Transfers of international pensions
Portuguese residents are taxed on their worldwide income, so if you retire to Portugal and your private pensions are paid abroad, they could be liable to Portuguese taxes. In some cases, it might be possible to transfer private pensions without being subject to charges, using an offshore scheme. UK citizens can use the Qualifying Recognised Overseas Pension Scheme (QROPS) to transfer their pensions without a problem.
The Non-habitual Residency (NHR) is another option available to those who wish to protect their international private pensions. It entitles expats to favourable tax arrangements for a 10-year period.
Portuguese retirement tax
Since 2009, Portugal offers a Non-habitual Residence (NHR) option that attracts expats with favourable tax conditions. The NHR status is available for anyone who hasn’t been a tax resident in the country for at least five years.
Once granted the NHR status, recipients will have an overseas income (including earnings from work, business, investments, rental, capital gains, pensions) exempt from taxation for 10 years. There will also be no tax on wealth during said period. Additionally, any income generated in Portugal will be taxed at a flat rate of 20% instead of at the progressive rate that can reach 48%.
Unless you are considered a non-resident taxpayer, you must pay tax on your worldwide income if you live in Portugal. To be considered a tax resident you must live in Portugal for at least 183 days of the tax year or if you have a permanent residence there as of 31st December.
Official Portuguese residents must fill out an annual tax return self-assessment form to declare their income.

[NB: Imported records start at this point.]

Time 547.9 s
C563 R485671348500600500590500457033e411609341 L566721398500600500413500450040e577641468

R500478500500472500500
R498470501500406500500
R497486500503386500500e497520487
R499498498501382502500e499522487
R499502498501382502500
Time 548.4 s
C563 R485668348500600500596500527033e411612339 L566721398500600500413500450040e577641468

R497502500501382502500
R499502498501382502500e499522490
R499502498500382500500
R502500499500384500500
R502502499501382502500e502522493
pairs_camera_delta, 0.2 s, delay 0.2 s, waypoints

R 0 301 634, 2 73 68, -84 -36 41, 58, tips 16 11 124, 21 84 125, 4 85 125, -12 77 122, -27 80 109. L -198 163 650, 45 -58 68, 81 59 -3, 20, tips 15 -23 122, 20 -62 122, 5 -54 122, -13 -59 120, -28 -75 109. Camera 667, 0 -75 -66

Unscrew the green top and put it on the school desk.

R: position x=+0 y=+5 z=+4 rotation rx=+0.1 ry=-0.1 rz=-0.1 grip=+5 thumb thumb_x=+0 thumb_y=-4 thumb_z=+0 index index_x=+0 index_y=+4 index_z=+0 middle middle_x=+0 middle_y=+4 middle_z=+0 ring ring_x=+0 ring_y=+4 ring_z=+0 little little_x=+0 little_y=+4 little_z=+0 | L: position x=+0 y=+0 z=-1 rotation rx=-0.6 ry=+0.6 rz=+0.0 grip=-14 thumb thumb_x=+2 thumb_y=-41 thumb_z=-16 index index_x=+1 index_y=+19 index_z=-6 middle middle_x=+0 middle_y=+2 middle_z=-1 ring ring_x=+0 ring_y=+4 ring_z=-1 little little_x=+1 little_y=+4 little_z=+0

It is also important to know that Portugal has tax treaties with all EU countries as well as several non-EU countries to prevent double taxation.
The Serviço Nacional de Saúde, SNS (Portugal’s National Health Service), provides free healthcare for Portuguese citizens and foreign residents. The SNS is publicly funded and works through community health centres, hospitals and local health units.
If you plan on retiring to Portugal from an EU country, you can access this system through the SNS with an S1 form. This a healthcare certificate issued by your home country’s pension centre.
Even though the healthcare service is considered good compared to international standards, many expats also hire additional health insurance, from among the many available in the country.
If you come from a non-EU country, you won’t have access to the free healthcare system until you become a permanent resident, so you might need private health insurance.
Portuguese inheritance law dictates that any inheritance process must follow the laws of the home country of the deceased. So, if you retire in Portugal from the UK, the UK inheritance laws will apply. If the spouse is from a different country than the deceased, Portuguese law can apply if Portugal is the country of residence.
There is no inheritance tax in Portugal regarding property. However, there is stamp duty in Portugal, paid at a 10% flat rate, although spouses, descendants and ascendants are exempt.
Under Portuguese inheritance law, a portion of the estate must be distributed to legitimate heirs, including spouse, biological and adopted descendants and ascendants of the deceased. Only the will of the deceased can interfere with that.
Now that you have all this information, you are one step closer to getting to live the retirement of your dreams in sunny Portugal!